Now, defenders of alleged obscurantist writings might reply, “well, you don’t know that! If you haven’t carefully read all of Derrida’s works, how could you say one passage doesn’t make sense—perhaps you just lack the relevant knowledge.”
It’s certainly true that most people haven’t read everything from Derrida; perhaps neither have most of his defenders. However, it seems plausible that one could possess the ability to judge whether something would make sense once contextualised, without currently having a comprehensive understanding of that thing. Specifically, I think we can be justified in holding that certain things are obscurantist even if we don’t know everything about them. “We know enough to conclude that it doesn’t make sense,” one might say.

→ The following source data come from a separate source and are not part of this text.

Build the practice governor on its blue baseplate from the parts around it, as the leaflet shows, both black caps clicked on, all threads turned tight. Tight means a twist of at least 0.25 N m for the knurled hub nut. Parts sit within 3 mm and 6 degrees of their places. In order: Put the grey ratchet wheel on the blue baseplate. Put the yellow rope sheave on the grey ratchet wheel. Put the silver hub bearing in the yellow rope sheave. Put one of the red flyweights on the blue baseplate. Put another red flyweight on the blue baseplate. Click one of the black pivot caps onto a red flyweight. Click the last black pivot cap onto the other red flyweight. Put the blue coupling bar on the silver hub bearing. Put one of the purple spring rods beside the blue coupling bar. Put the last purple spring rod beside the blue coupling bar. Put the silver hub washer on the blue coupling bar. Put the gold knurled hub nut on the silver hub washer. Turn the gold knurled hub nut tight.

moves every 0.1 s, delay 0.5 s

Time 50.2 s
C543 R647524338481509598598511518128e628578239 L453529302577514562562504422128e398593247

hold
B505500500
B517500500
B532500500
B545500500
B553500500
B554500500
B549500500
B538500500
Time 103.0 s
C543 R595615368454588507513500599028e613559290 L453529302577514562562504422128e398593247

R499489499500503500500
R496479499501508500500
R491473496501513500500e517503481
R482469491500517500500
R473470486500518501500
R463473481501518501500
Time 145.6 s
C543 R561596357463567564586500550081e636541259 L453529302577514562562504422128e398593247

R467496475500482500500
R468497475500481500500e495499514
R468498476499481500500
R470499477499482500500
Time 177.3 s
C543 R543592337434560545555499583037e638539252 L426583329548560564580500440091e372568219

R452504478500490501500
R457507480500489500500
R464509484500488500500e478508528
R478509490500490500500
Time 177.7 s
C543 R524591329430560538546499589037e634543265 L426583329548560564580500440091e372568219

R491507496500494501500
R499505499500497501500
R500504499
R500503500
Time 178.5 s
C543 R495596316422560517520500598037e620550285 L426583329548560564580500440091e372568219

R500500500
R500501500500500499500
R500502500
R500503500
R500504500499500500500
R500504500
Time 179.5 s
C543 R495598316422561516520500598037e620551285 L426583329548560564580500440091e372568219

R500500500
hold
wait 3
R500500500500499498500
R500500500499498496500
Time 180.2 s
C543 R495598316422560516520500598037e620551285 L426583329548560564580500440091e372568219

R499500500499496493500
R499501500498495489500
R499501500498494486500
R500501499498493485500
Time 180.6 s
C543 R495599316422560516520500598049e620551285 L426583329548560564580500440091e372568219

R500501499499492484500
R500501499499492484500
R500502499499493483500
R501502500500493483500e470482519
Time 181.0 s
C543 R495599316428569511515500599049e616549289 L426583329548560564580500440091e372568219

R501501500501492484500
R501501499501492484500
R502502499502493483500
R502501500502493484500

Indeed, the unreasonable insistence that others should “read more” before offering criticisms has come to be recognised as a form of logical fallacy called the “Courtier’s reply” (though how to define “unreasonable” remains tricky). It is fallacious because it attempts to bolster an argument by referencing the alleged knowledge gap between the speaker and the audience.
Of course, what is argued here needs to be qualified. Some suggest that we should focus on the content of a text, not its writing style. This is certainly true, and it is important that we err towards charity and humility when we approach things we don’t understand. Moreover, we should caution against using charges of obscurantism as excuses to dismiss legitimate ideas that we don’t like, or don’t bother to engage with.
Nevertheless, it seems to me that there are academic writings simply not worthy of our time. They are confusing not because they contain unreachable wisdom, nor even due to the author’s inability to express clearly— it is just the case that those texts are vacuous and intentionally deceptive.
So here is a suggestion: don’t engage with them. Don’t waste time reading them or even critiquing them. This is perhaps the most effective way to combat their influence in academia.
Some might say this is too radical. Some might suggest that not engaging with things we don’t understand is arrogant. This is true; but not engaging with things we don’t understand when there is nothing to be engaged with is not. Some might worry we will miss profound insights in case there is actually something going for those texts. For sure, our judgment about whether things are worth engaging with is fallible. It is nonetheless worth remembering that engaging with a text comes with an opportunity cost. Given that there are countless academic writings we could engage with that are potentially valuable, it’s not unreasonable to conclude that we will gain more from reading things that do not seem demonstrably obscurantist.